Software, orari e spazi che diventano flessibili proprio grazie alla capacità organizzativa di chi ha la responsabilità della Programmazione ricoveri: «Rappresentiamo un po’ la memoria storica della Clinica – riconoscono Perrucci e Saluzzo -: i pazienti che sono già stati in Fornaca si rivolgono direttamente a noi per ristabilire la situazione che avevano vissuto la volta precedente. Ci chiedono una determinata stanza che avevano apprezzato, ci ricordano un determinato problema che li riguarda, ci chiedono tutto in merito a modalità e tempi del loro ricovero». Una disponibilità e una capacità di ascolto che si manifestano con altrettanta efficacia nei confronti dei medici della Clinica: «Tocca a loro comunicarci la necessità di un ricovero ed è nostro compito renderlo praticabile nel miglior modo e nel minor tempo possibile», puntualizza Roberta Perrucci. Medici con i quali la Programmazione ricoveri lavora da anni:

«Conoscerli bene è un grandissimo punto di partenza – conferma Gabriella Saluzzo -, così come lo è lavorare tutti i giorni a stretto contatto con gli altri uffici della Clinica».
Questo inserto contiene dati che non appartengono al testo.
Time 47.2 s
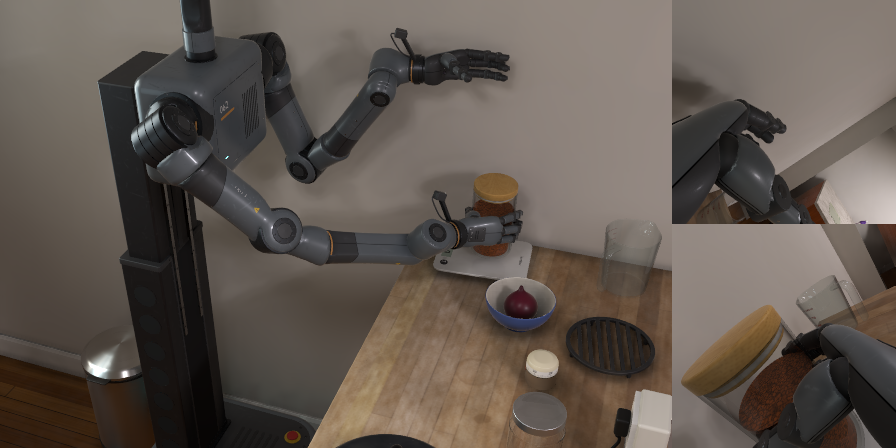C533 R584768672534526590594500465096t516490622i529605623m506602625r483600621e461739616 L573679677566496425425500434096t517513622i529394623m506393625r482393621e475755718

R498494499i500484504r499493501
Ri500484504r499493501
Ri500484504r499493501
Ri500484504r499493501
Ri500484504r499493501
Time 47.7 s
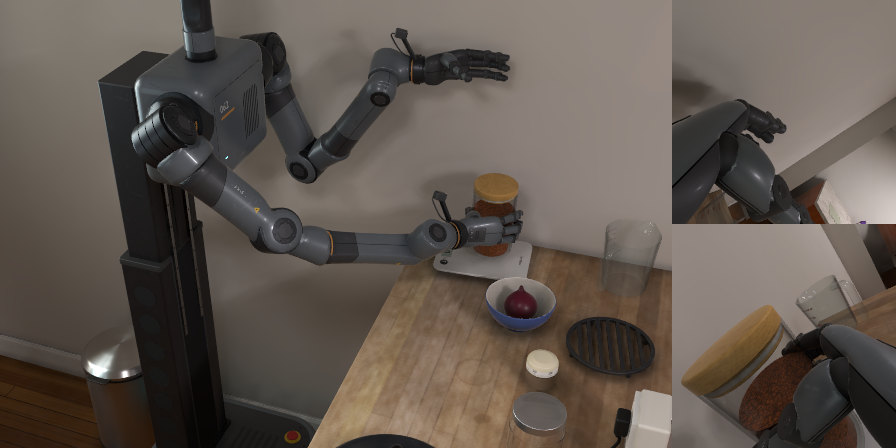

«Sono le doti di umanizzazione e di flessibilità delle responsabili a rendere la Programmazione ricoveri tanto efficace – aggiunge ancora il Direttore generale, Margherita Patti -. Con una sola telefonata, il paziente di Fornaca può risolvere tutte le questioni legate al ricovero: stanza, sala operatoria, medico, pre-ricovero e aspetti amministrativi». Fanno infatti parte di questo iter anche l’istituzione e la gestione del percorso amministrativo del paziente, messo peraltro al corrente di tutto ciò che riguarda le eventuali coperture assicurative e le possibili convenzioni con le Aziende ospedaliere del territorio. «Si tratta di un servizio unico e molto apprezzato – prosegue il Direttore generale -. Una vera e propria continuità assistenziale non sanitaria che determina la totale presa in carico del paziente». Accolto e gestito anche nei casi più imprevisti: «Le urgenze hanno sempre la precedenza – concludono Roberta Perrucci e Gabriella Saluzzo -: tanto che lasciamo sempre una stanza libera per accogliere chi si sottopone a un intervento inatteso. Negli ultimi anni la Fornaca ha visto crescere il numero di reparti, ambulatori e pazienti. Noi lavoriamo sempre con l’obiettivo di informare in modo preciso e tempestivo tutti i nostri interlocutori».